History of Math-- Discovery of Irrational Numbers

By: Jesse Ding

Math is one of the most well-known subjects in school. Have you ever looked down at your worksheet and wondered how a certain mathematical concept came to be? No? Ok. Trust me, it’s always a fascinating story regarding how certain mathematical concepts came to be. The discovery of irrational numbers is no exception. Have you heard about irrational numbers? These are numbers that cannot be expressed as a ratio between two numbers. One example being π––the ratio between the circumference and diameter of a circle. The discovery of irrational numbers is a discovery that forever shook the world of math and is a discovery who’s inventor suffered from.

Pythagoras.
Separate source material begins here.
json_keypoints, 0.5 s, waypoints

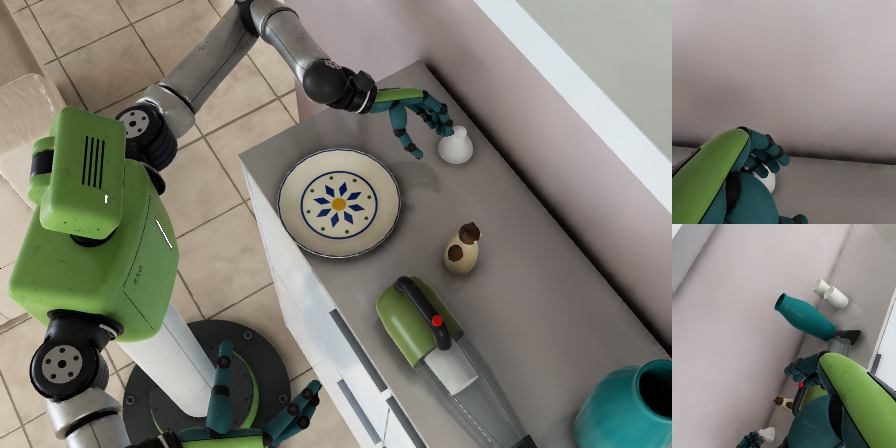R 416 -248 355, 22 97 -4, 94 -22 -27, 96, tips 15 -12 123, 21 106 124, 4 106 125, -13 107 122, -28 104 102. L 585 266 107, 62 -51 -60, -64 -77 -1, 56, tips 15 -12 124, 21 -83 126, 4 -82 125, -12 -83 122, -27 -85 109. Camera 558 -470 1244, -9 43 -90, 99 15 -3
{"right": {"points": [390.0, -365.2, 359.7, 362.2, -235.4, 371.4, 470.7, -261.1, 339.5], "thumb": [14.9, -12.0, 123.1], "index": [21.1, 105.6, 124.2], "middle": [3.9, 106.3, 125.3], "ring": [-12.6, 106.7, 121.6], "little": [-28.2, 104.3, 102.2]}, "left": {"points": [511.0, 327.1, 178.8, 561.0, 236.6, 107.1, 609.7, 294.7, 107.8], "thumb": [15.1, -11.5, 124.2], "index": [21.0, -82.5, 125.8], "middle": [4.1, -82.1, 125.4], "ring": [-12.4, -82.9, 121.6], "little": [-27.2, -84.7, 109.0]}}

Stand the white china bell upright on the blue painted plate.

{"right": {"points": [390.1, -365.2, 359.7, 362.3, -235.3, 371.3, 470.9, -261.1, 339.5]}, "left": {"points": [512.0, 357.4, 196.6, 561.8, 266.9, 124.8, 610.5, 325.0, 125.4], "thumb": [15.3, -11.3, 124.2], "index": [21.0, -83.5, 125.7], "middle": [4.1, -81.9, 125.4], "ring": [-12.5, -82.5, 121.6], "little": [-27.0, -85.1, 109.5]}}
The famous Greek Philosopher and Mathematician. You might know him through his famous Pythagorean Theorem (a^2+b^2=c^2)––which expresses the relation between the three sides of a right triangle––or the cult/belief that he started––Pythagoreanism. In his middle ages, Pythagoras settled in Croton, Southern Italy, where he established his school. Members of the school were taught and pursued studies of Math, Philosophy, Astronomy, and Music. The school’s teachings and knowledge were kept secret from the public: everything was taught verbally and notetaking was not allowed.

Pythagoras and those who followed in his footsteps believed that “All is Number.” and that Math was not something to study on its own, but it is a key to all the secrets of the universe. The Pythagoreans attributed significance to their ability to perceive the presence of rational numbers in everything, whether it was a sunrise, the stars in the sky, human nature, or a musical composition.
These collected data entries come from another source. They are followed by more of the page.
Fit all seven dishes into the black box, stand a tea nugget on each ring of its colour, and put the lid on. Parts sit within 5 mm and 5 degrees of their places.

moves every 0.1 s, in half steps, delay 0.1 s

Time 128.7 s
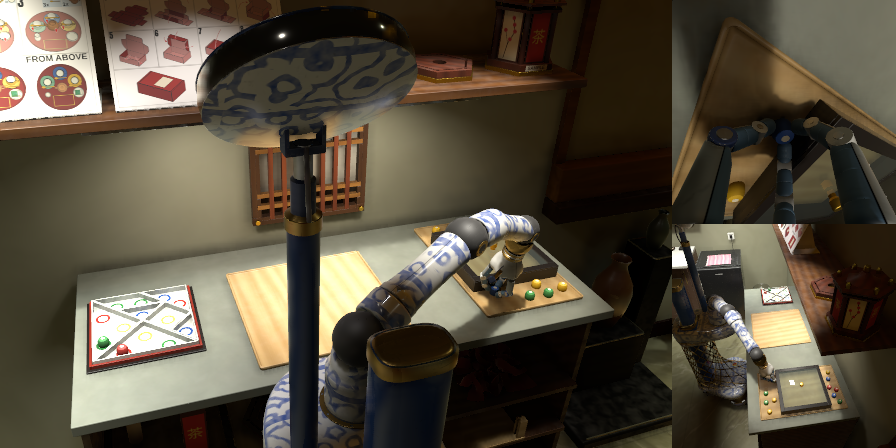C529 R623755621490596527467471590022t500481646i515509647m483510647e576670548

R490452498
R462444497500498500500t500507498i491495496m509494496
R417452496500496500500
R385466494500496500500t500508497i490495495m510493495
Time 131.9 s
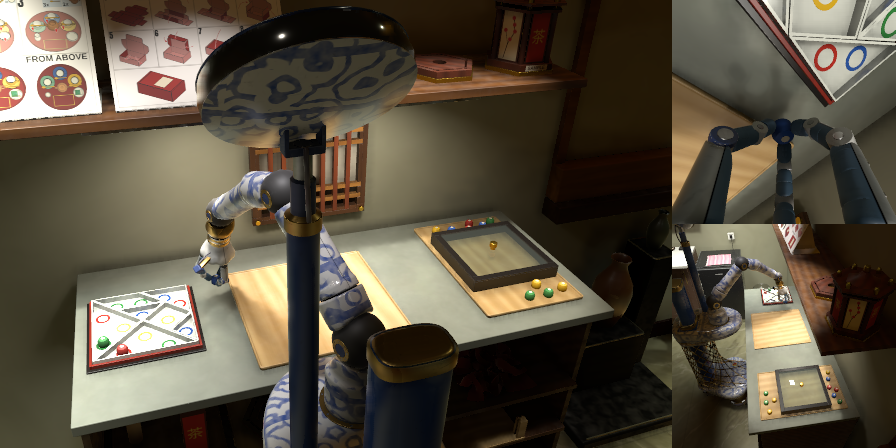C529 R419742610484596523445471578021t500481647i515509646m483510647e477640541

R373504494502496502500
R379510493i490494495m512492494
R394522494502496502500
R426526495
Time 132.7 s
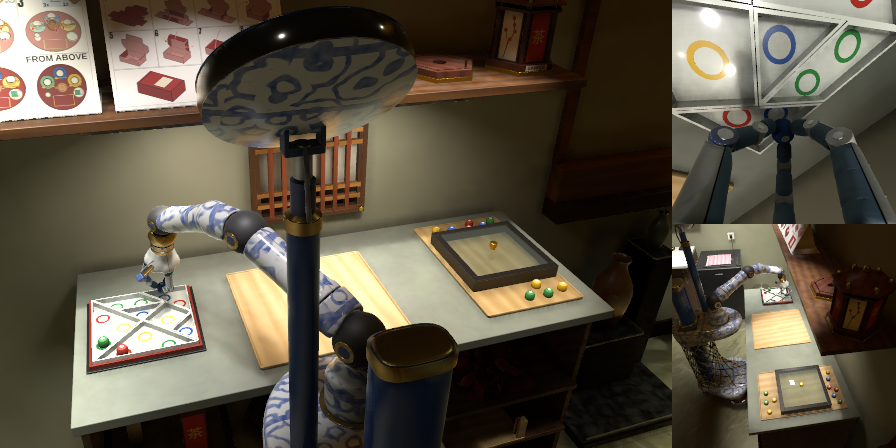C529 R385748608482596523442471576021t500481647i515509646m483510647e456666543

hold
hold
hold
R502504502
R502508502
Hippasus, a Pythagorean Mathematician/Philosopher, is credited for the discovery of irrational numbers. Using the Pythagorean Theorem (a^2+b^2=c^2), he assigned the values of a and b to be 1; when substituting these values into the equation, you’ll get 1^2+1^2=c^2, any power 1 is brought up to is still one, 1+1=c^2, adding 1 and 1 together will then result in this equation, 2=c^2, now the important part: since 2 is equal to c squared, taking the square root of both sides will result in c being √2.

Many frantic attempts later, it was declared that no ratio between two numbers could produce √2. This was a true shock to the Pythagorean Mathematicians; imagine proving that 2+2=5 or that 10 was odd, it sounds like something that can’t be done, but that’s how it must have been for many at the time of the discovery: the finding of the impossible. However, was this discovery well received? You’d imagine finding such a discovery would be a prestigious achievement, but that would be wrong. Although the truth is heavily clouded, many speculate that that Pythagoras sentenced Hippasus to death by drowning for such a crime.

The message to take away from this is that you should never be afraid to explore the impossible; the next time when you see something out there in the world, you may discover a hidden chapter of the world’s history. So take out your thinking cap and being curious!

Proof that √2 is Irrational

By: Hippasus

First, let √2 be rational, thus it can be expressed as a ratio between two numbers, let that ratio be p/q

If p/q is the ratio, that means that they cannot share any common factors

With those two rules, we can write the equation, √2=p/q

Next, we can multiply both sides by q, resulting in the equation that √2q=p (2q is not being square rooted, only 2 is)

Squaring both sides of the equation will then results in (√2q)^2=p^2, when simplified, it results in, 2q^2=p^2

Some side knowledge: All even numbers are even when squared and all even numbers are multiples of 2. So looking back at the equation, 2q^2=p^2, we know that both sides of the equation are even, as 2 times any number is even, in this case, 2 times q^2, and that any even number squared is even

Knowing that, we can conclude that p is even

Let p can be expressed as 2a––as any even number can be expressed as 2 times another integer.

Substituting 2c for p in the equation where we left off––2q^2=p^2––we get 2q^2=(2a)^2, which equals 2q^2=4a^2

Dividing both sides by 2, the equation then turns into q^2=2a^2, going back to the rules of even integers, 2 times any number is even, so 2 times a^2 is even, and any even number squared is even

That means that q is even as well

However, since both integers in the ratio p/q are even, that contradicted our fundamental statement that they do not share any common factors: as all even numbers have a common factor of 2

Thus, this means that √2 is irrational.

What Hippasus used here is called a “Proof by Contradiction”.